The Committee on Economic Development and Emerging Technologies, co-chaired by Rep. Daniel Bosley (D-North Adams), has custody of the life science bill and various casino bills, and is expected to also handle Gov. Patrick's casino bill once he files it.

After a committee hearing on other bills today, Bosley said no timeline exists for the life sciences bill and he is still meeting with people invested in the bill.

“It’s important that we foster this industry,” Bosley said. “It’s also important we take a look at other industries too and take a look at what we can do for them. We’re trying to do that but we’re trying to do it in a timely manner.”

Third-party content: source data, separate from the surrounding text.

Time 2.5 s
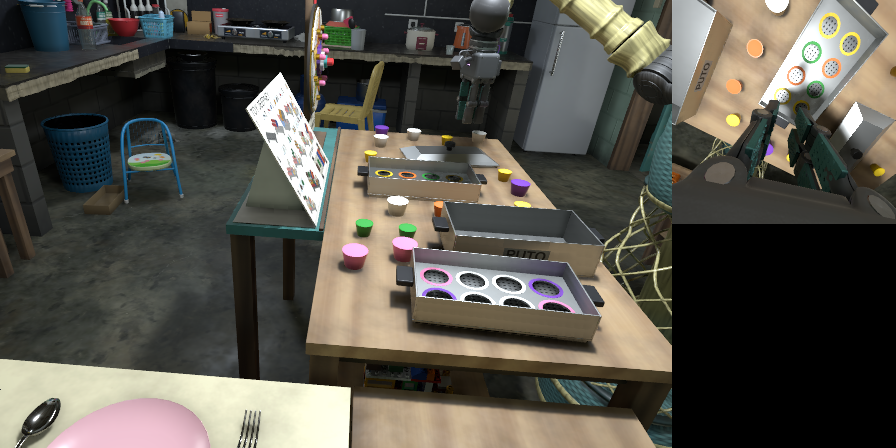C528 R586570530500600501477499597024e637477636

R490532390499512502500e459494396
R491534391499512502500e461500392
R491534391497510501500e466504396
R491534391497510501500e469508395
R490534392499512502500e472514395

Bosley added, “Obviously, I don’t want to drag my feet but I want to be thorough. There are things we need to address downstream,” including incubator space and clinical testing. The administration has been working on fleshing out the bill with them, he said. “They’ve been very, very helpful.”

Committee co-chairman Sen. Jack Hart (D-Boston) said they both have had preliminary conversations about the bill, and whether to expand the bill to other industries will be up to the members of the committee and the House and Senate leadership. “The focus associated with the bill is life sciences,” Hart said.

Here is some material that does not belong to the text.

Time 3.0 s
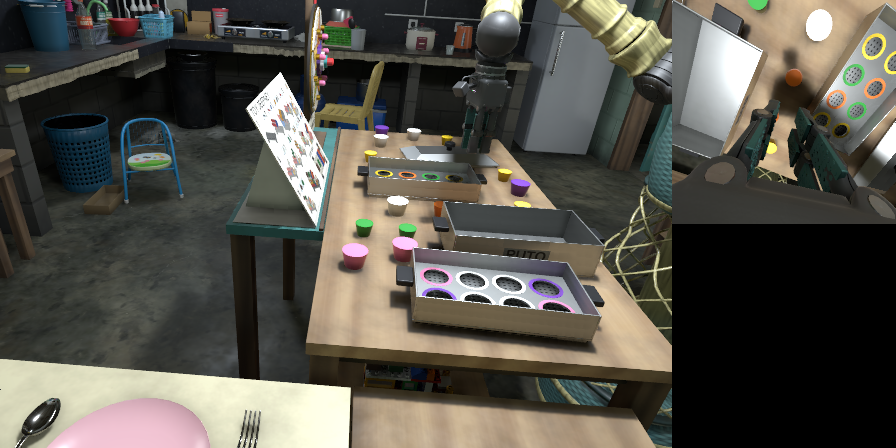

Industries are defined very broadly in the bill, said Housing and Economic Development Secretary Daniel O’Connell, who testified on one of the other bills before the committee today. O’Connell expressed hope that the bill doesn’t lose its focus and that it will move along sometime this fall in order for Massachusetts to “compete effectively” with other states attempting to steal away the Bay State’s talent.

“I think the focus of the bill should continue to be the life sciences, medical devices,” he said, with existing programs in place to address other industries and potential future initiatives down the road. He stressed he wants the resources available as “quickly as possible.”

At today’s hearing, a bill establishing a council on the state’s “creative economy” received the full-throated endorsement of O’Connell, along with the Massachusetts Cultural Council, the Massachusetts School of Art, and other groups who consider themselves part of the “creative economy.”

The bill sets up a 23-member “Creative Economy Council” within the Housing and Economic Development secretariat, charged with coming up with statewide strategies for developing the creative economy.  The bill will likely come out of committee next week, along with 10 to 12 other bills, Bosley said.

“It’s a council, but I think it’s important that they have a say and that they make recommendations to economic affairs,” Bosley said. “We’re all interested to see what this portion of the economy is looking for in economic assistance and what they can bring to the table. We’re all working in the same direction.” 

DiMasi, skeptical of Patrick’s casino plan, last week emphasized the need to focus on ways to help grow existing industries.  DiMasi has been an active supporter of so-called cultural economy initiatives, including two rounds of tax incentives approved to help attract more film industry business to Massachusetts.